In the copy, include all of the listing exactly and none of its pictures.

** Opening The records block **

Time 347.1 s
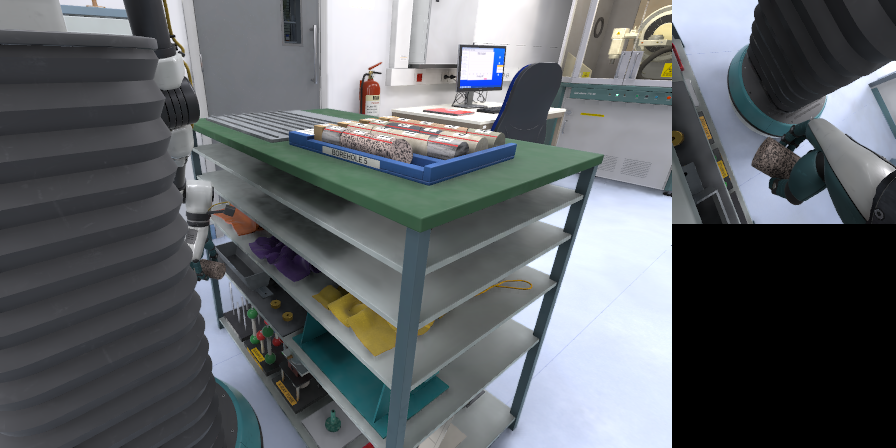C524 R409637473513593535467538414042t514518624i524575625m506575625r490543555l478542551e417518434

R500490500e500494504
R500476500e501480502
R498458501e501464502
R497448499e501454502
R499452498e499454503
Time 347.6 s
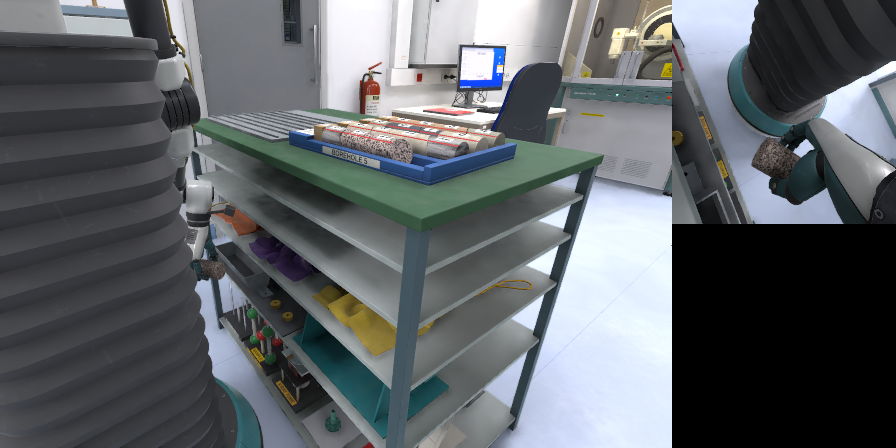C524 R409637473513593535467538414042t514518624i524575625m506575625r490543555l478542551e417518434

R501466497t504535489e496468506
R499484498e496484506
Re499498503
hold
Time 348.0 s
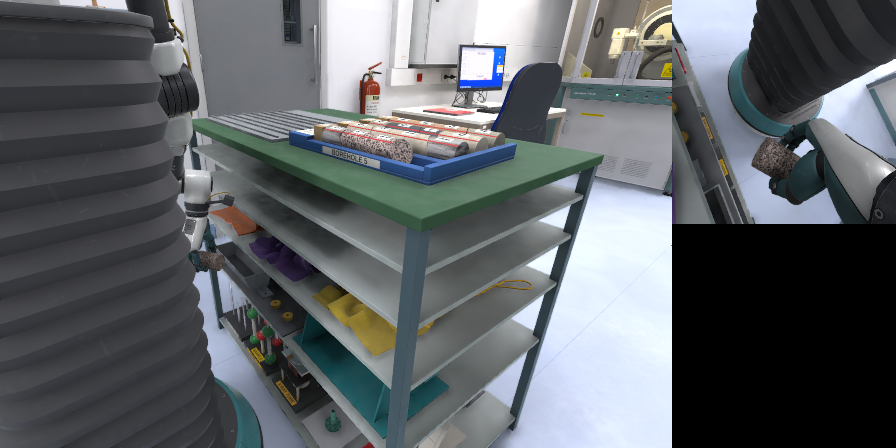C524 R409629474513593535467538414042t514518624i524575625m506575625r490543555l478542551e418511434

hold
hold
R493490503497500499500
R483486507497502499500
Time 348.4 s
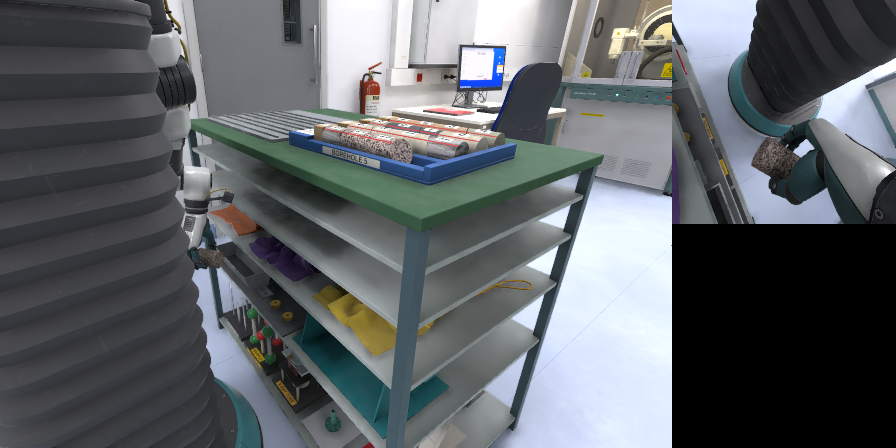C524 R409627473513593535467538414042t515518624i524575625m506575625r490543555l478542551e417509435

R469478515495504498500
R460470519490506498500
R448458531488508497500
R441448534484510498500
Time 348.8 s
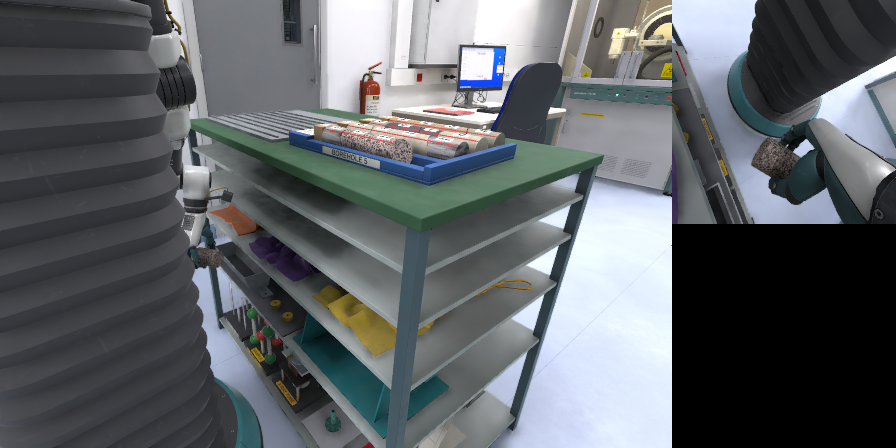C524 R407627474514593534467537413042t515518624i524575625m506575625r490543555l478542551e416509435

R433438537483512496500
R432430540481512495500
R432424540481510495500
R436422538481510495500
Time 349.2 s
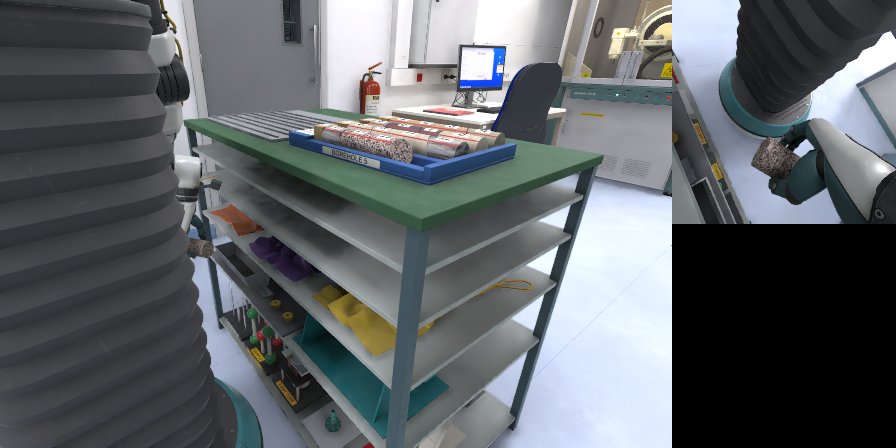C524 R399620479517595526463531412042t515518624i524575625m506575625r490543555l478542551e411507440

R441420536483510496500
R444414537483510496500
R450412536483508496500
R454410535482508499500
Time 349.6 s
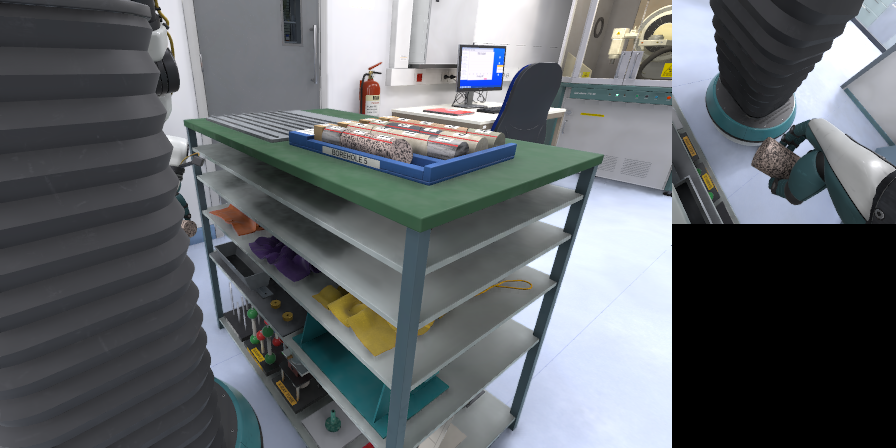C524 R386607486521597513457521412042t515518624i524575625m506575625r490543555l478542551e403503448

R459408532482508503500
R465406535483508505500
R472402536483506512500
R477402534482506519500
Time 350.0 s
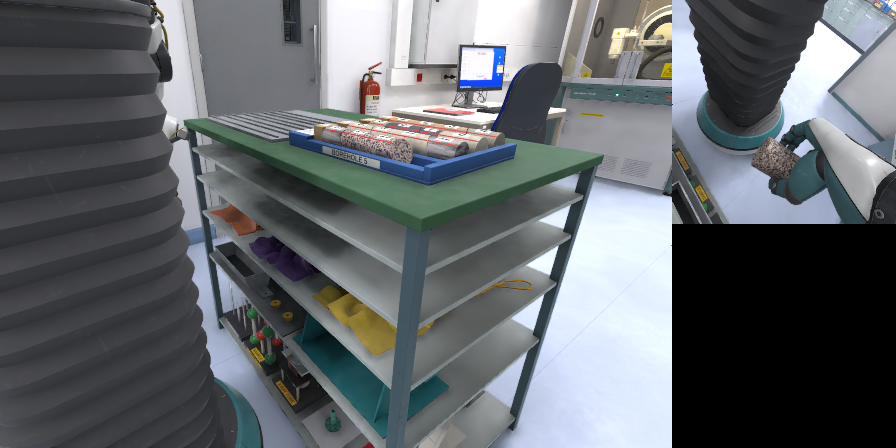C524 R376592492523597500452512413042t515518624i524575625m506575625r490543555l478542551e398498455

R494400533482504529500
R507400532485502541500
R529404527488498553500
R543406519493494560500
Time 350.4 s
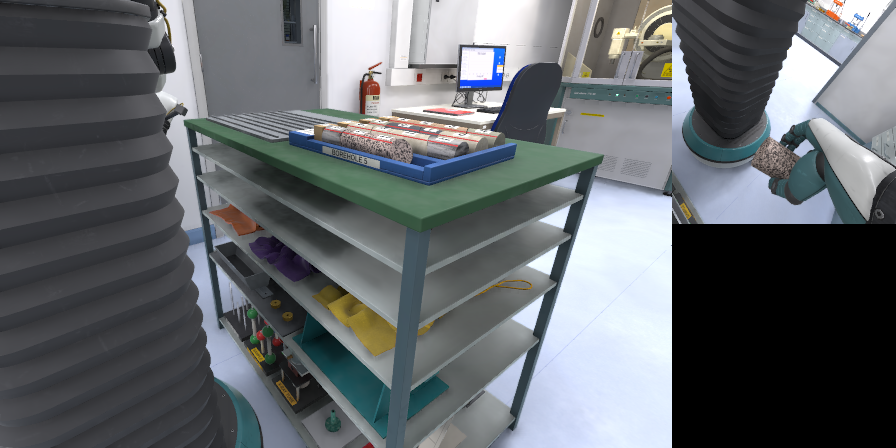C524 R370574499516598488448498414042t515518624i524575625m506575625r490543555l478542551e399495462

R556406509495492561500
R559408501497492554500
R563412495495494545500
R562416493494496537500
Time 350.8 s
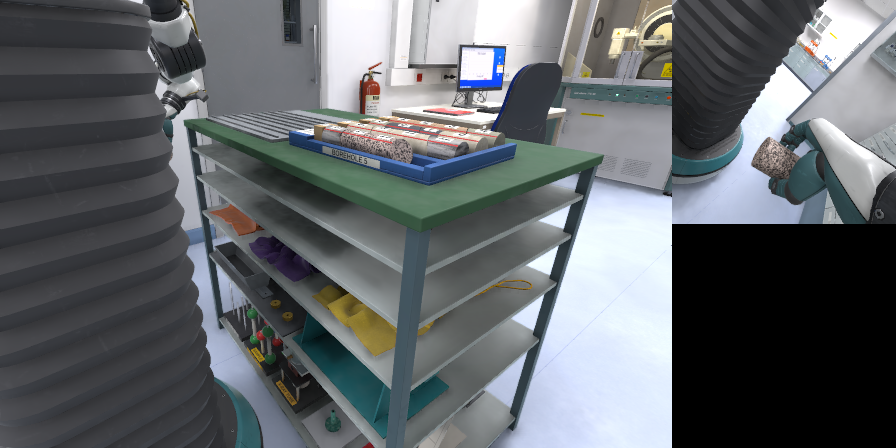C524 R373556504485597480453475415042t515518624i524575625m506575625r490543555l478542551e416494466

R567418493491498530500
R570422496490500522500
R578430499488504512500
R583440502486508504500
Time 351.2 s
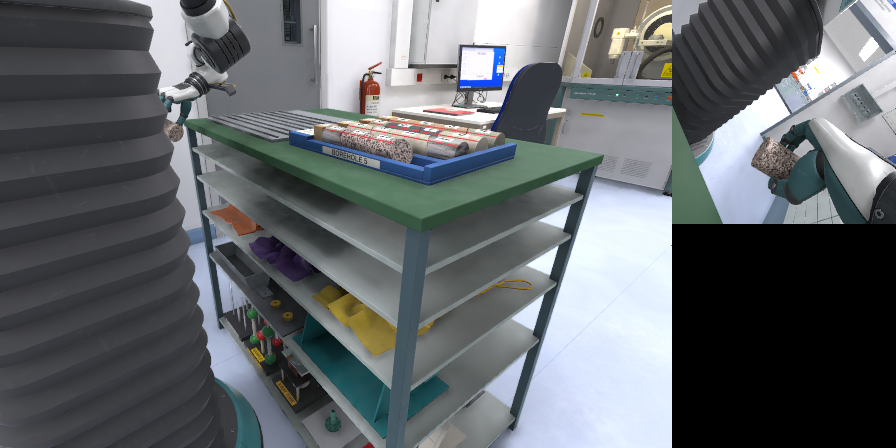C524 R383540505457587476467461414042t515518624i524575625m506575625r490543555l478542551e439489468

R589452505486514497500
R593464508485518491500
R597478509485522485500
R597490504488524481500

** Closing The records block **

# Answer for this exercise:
Time 347.1 s
C524 R409637473513593535467538414042t514518624i524575625m506575625r490543555l478542551e417518434

R500490500e500494504
R500476500e501480502
R498458501e501464502
R497448499e501454502
R499452498e499454503
Time 347.6 s
C524 R409637473513593535467538414042t514518624i524575625m506575625r490543555l478542551e417518434

R501466497t504535489e496468506
R499484498e496484506
Re499498503
hold
Time 348.0 s
C524 R409629474513593535467538414042t514518624i524575625m506575625r490543555l478542551e418511434

hold
hold
R493490503497500499500
R483486507497502499500
Time 348.4 s
C524 R409627473513593535467538414042t515518624i524575625m506575625r490543555l478542551e417509435

R469478515495504498500
R460470519490506498500
R448458531488508497500
R441448534484510498500
Time 348.8 s
C524 R407627474514593534467537413042t515518624i524575625m506575625r490543555l478542551e416509435

R433438537483512496500
R432430540481512495500
R432424540481510495500
R436422538481510495500
Time 349.2 s
C524 R399620479517595526463531412042t515518624i524575625m506575625r490543555l478542551e411507440

R441420536483510496500
R444414537483510496500
R450412536483508496500
R454410535482508499500
Time 349.6 s
C524 R386607486521597513457521412042t515518624i524575625m506575625r490543555l478542551e403503448

R459408532482508503500
R465406535483508505500
R472402536483506512500
R477402534482506519500
Time 350.0 s
C524 R376592492523597500452512413042t515518624i524575625m506575625r490543555l478542551e398498455

R494400533482504529500
R507400532485502541500
R529404527488498553500
R543406519493494560500
Time 350.4 s
C524 R370574499516598488448498414042t515518624i524575625m506575625r490543555l478542551e399495462

R556406509495492561500
R559408501497492554500
R563412495495494545500
R562416493494496537500
Time 350.8 s
C524 R373556504485597480453475415042t515518624i524575625m506575625r490543555l478542551e416494466

R567418493491498530500
R570422496490500522500
R578430499488504512500
R583440502486508504500
Time 351.2 s
C524 R383540505457587476467461414042t515518624i524575625m506575625r490543555l478542551e439489468

R589452505486514497500
R593464508485518491500
R597478509485522485500
R597490504488524481500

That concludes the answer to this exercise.